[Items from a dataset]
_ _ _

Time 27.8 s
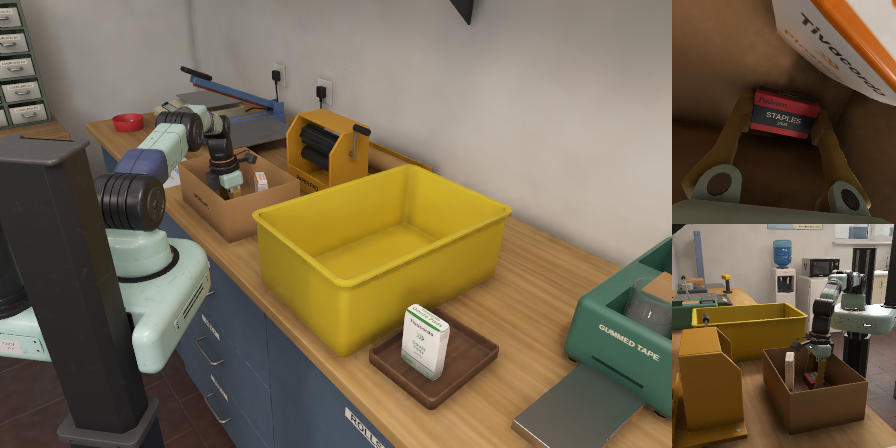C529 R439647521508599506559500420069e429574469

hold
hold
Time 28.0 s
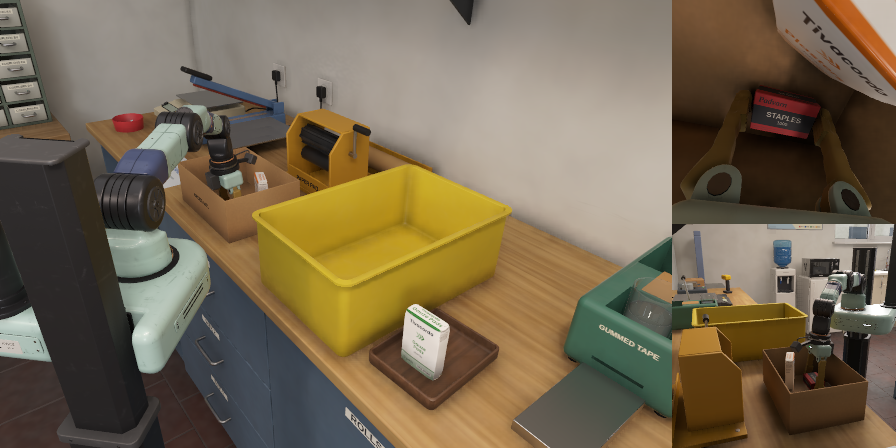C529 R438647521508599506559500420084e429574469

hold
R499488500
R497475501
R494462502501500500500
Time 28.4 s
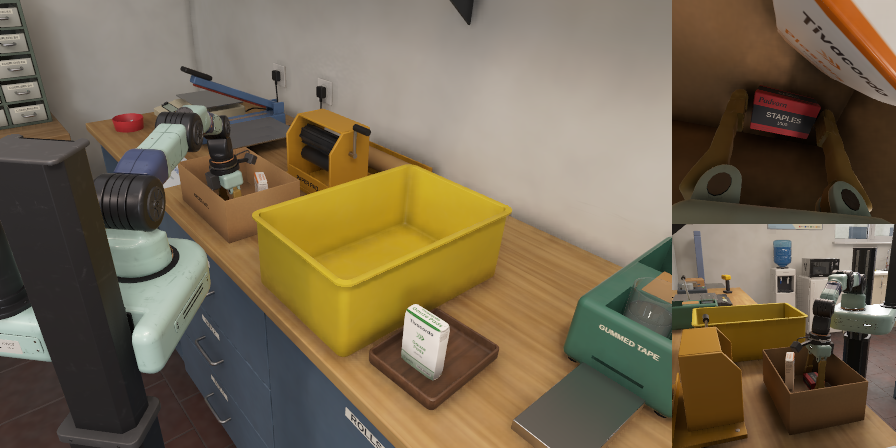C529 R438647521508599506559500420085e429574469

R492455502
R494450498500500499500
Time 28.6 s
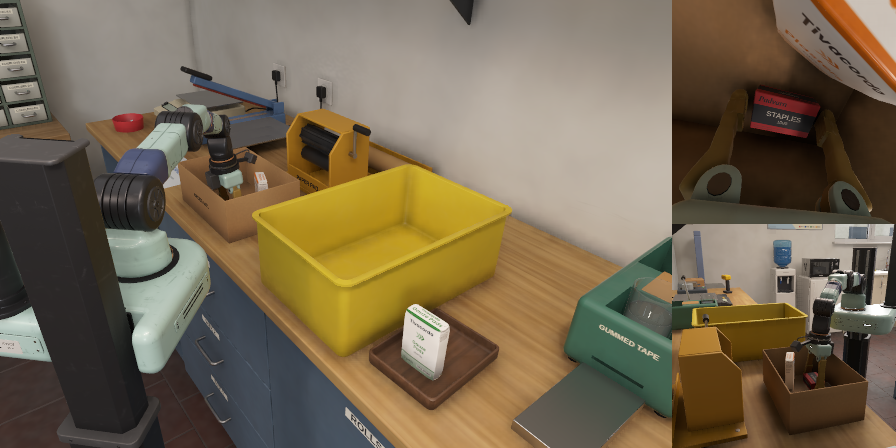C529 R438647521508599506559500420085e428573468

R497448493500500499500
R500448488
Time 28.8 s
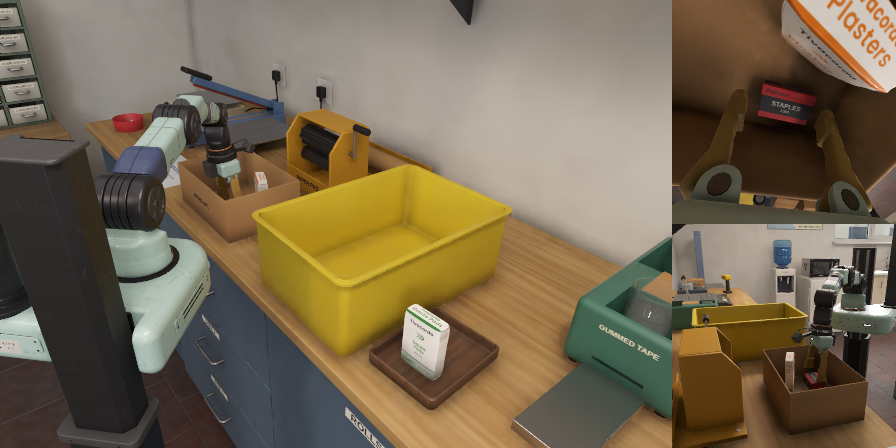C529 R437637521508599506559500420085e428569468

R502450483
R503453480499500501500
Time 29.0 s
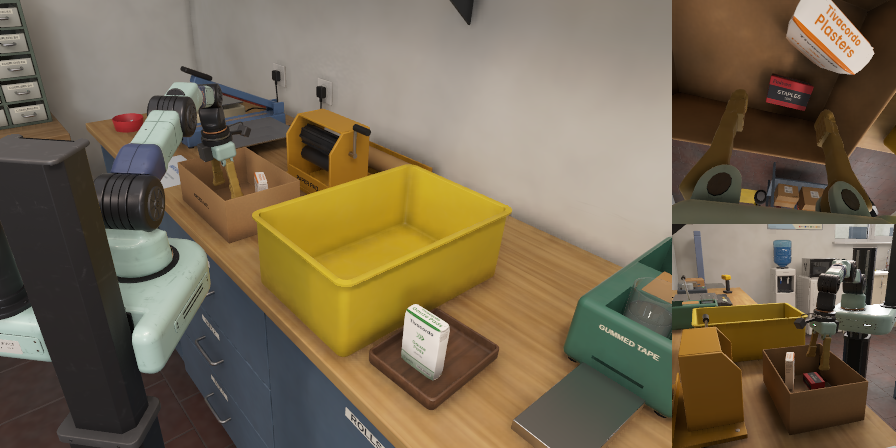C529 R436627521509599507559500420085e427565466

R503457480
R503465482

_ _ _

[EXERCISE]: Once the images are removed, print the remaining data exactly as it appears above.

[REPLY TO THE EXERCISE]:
Time 27.8 s
C529 R439647521508599506559500420069e429574469

hold
hold
Time 28.0 s
C529 R438647521508599506559500420084e429574469

hold
R499488500
R497475501
R494462502501500500500
Time 28.4 s
C529 R438647521508599506559500420085e429574469

R492455502
R494450498500500499500
Time 28.6 s
C529 R438647521508599506559500420085e428573468

R497448493500500499500
R500448488
Time 28.8 s
C529 R437637521508599506559500420085e428569468

R502450483
R503453480499500501500
Time 29.0 s
C529 R436627521509599507559500420085e427565466

R503457480
R503465482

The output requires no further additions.